Teen periods; 6 strategies for supporting healthy, happier cycles.

Teen periods; 6 strategies for supporting healthy, happier cycles.

Starting your period can be tough! Most of us can clearly remember this time in our lives, your body is changing (a lot!), you’re trying to make friends in a new school and you’re just feeling pretty uncomfortable all round! 

Having to deal with painful periods is just another thing that gets added to the list of overwhelm for many young teen girls. And having a conversation with your parents about your new menstrual cycle is often the last thing you want to do! 

Here are six things you can do to support the teen in your life:

1. Nutrient-Rich Diet:

    Encourage a balanced and nutrient-rich diet to support overall health and hormonal balance. Ensure that teens have an adequate intake of iron, calcium, vitamins, and omega-3 fatty acids (from oily fish, nuts & seeds). Include a variety of fruits, vegetables, whole grains, and lean proteins in their meals.

    Teens can often start to experiment with their nutrition, if they are trialling the removal of foods e.g. trying out a plant based diet or if they tend to eat a lot of the same foods on a daily basis, introducing a supplement, like the PMS & Hormone Balance Blend, would be a very welcome addition to their diet to ensure they’re getting all the nutrients they need at this time.

    2. Hydration:

    Proper hydration is essential for overall well-being and can positively impact menstrual health. Encourage teens to drink an adequate amount of water throughout the day, about 1.5-2L is a great goal. Herbal teas and hydrating foods like watermelon and cucumber can also contribute to hydration.

    3. Regular Exercise:

      Physical activity plays a crucial role in maintaining hormonal balance and promoting a healthy menstrual cycle. While many of us tried to urge our PE teacher to let us sit out class when we had our period, gentle exercise during menstruation can be very supportive for relieving pain and promoting mental wellbeing. Encourage teens to engage in regular exercise, whether it's team sports, dancing, yoga, or simply going for a walk. Exercise can help alleviate stress and contribute to overall well-being.
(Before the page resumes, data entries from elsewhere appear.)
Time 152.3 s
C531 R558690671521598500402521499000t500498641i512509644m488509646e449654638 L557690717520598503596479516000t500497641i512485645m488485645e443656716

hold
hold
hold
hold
      4. Stress Management:

        Teach stress management techniques to help teens navigate the challenges of adolescence. These could include a simple box breathing exercise that they can turn to when they’re feeling overwhelmed or a journaling practice in a nice diary. Stress can impact hormonal balance and menstrual regularity. Activities such as mindfulness, deep breathing exercises, and journaling can be effective in managing stress - encourage them to find a form of stress management that they enjoy!
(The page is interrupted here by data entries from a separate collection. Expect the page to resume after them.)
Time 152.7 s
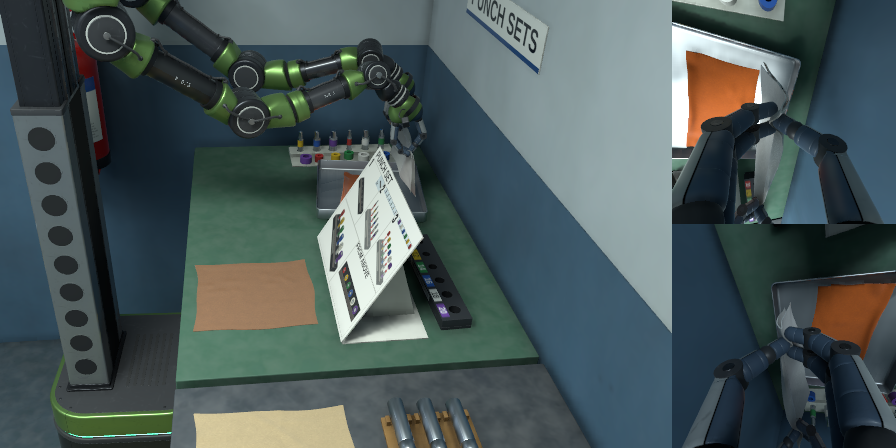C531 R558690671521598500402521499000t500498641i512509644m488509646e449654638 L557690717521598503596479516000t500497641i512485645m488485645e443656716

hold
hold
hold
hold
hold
        5. Open Communication:

          Foster open communication about menstruation and menstrual health. There’s zero need for it to be a taboo topic. A lot of us felt shame around our cycles growing up as a result of the poor societal narrative that surrounded periods in the 1990’s and early 2000’s, thankfully the taboo is slowly beginning to dismantle. Create a supportive environment where teens feel comfortable discussing any concerns or questions they may have because they are bound to be experiencing changes in their body and symptoms that they’ve never had before - which can be pretty daunting! Providing accurate information and addressing misconceptions helps build confidence and reduces anxiety.

          6. Establishing Regular Sleep Patterns:

            Adequate sleep is crucial for hormonal regulation and overall health. Encourage teens to maintain a consistent sleep schedule, aiming for 8-10 hours of sleep per night. Quality sleep contributes to emotional well-being and can positively influence the regularity of menstrual cycles.
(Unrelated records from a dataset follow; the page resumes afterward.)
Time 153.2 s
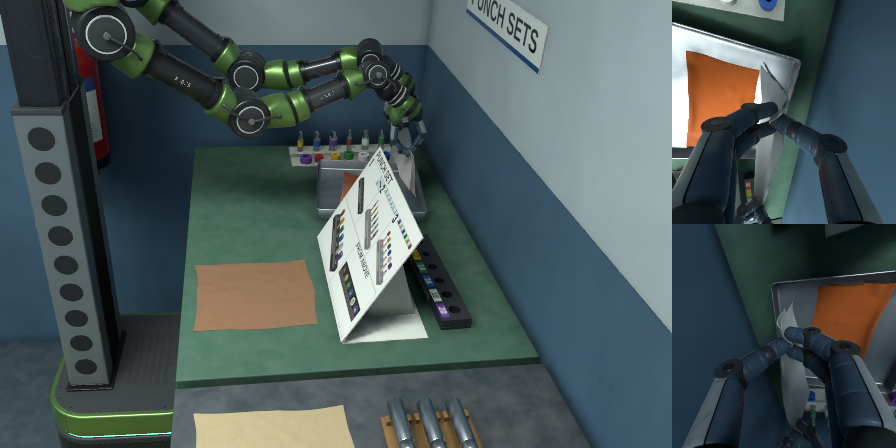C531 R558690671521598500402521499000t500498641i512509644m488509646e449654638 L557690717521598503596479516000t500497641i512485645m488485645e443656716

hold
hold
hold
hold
            Every teenager is unique, and their bodies may respond differently to lifestyle changes. Irregular periods are very common for teens while their hormones find their own rhythm, as the menstrual cycle develops and they reach late teens/early twenties, their cycle should have found some regularity. Encourage them to track their cycle using an app like Clue. Ideally, their cycle should mature to be between approximately 26 and 35 days. If they are significantly shorter or longer or if there are specific concerns such as a lot of pain and discomfort, make an appointment with your GP to discuss having further investigation into the route cause of the irregularities.